Yeah. I mean, right now, I can’t resist sticking my hand in the pain box, and it’s driven either by complete and total narcissism or, you know, just like, “Oh, people are talking about me. That’s cool. I finally feel popular.”…But it’s a bottomless pit of need that can never be filled, and it’s more toxic than it is good, because the voices that are the loudest and most hurtful are the ones that stay with you, and the ones that are supportive — it’s nice to have people say nice things, but it’s very transient. But the guy who says, “You’re a hack and you’re a fraud, and I can see you for what you are,” you basically go, “He knows me.” But I kind of feel like I need to seek it out. I don’t know. I tell my therapist that it’s because if I don’t do it, then I feel like I’ll get a big head and think that I’m awesome all the time, and I don’t want to be that guy…I’m too much of a pussy to like, whip myself on the back like Paul Bettany in the Da Vinci Code, so Twitter is my—
Yeah, my little self-flagellation. I feel like I deserve it; it’s my penance for getting this incredible life that I have, that I feel like I have to take my medicine, and there it is for me whenever I want, sitting in my pocket. All I have to do is tap my iPhone twice to get pain, you know? It’s masochistic, but I keep going back for more, so it’s doing something for me.

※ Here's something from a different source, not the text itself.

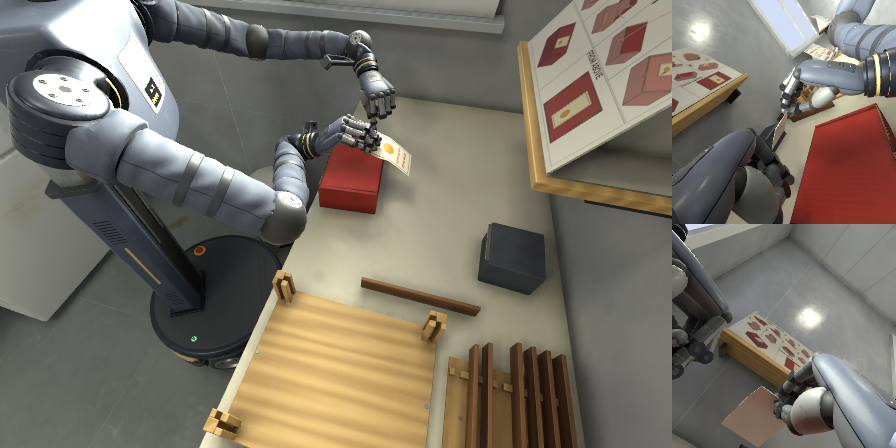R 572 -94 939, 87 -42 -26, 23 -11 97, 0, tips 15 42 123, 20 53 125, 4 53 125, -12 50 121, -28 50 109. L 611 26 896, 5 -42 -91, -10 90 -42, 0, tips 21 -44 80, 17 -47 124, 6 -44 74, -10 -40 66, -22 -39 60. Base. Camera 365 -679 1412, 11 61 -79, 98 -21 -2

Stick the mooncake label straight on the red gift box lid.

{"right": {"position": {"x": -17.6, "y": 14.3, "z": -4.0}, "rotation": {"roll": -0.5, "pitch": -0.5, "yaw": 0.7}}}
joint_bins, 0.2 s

You know, look — no offense to you, people who I’m about to single out, because I am jealous of your ability to do it, but when people say like, “I’m quitting Twitter,” I want to be like, “You fucking — you don’t have the stomach for it? Boo-hoo for you.” As Artie Lang on the Howard Stern show would say: “Wah.” If you can’t take the heat, get out of the kitchen, and guess what? If you are in show business, your job is to fucking stand out there on the stage and see what the audience has to say. So now Twitter exists, and there you are. You can’t just use it to crack jokes and make fun of Fancy Feast; it has to be a two-way street. That’s a very long-winded way of saying I know it’s bad for me, but there’s gotta be something good in it; there’s gotta be vitamins and nutrients in there somewhere, or else I wouldn’t keep going back for more.
Yeah. I mean, maybe it’s like an antibiotic, where you’re taking a small dose of the poison to immunize you to the poison.
Interesting. But then the antibiotic has no efficacy after a while, so you should just stop taking it. So if we’re going to use your metaphor, it’s probably time for me to stop.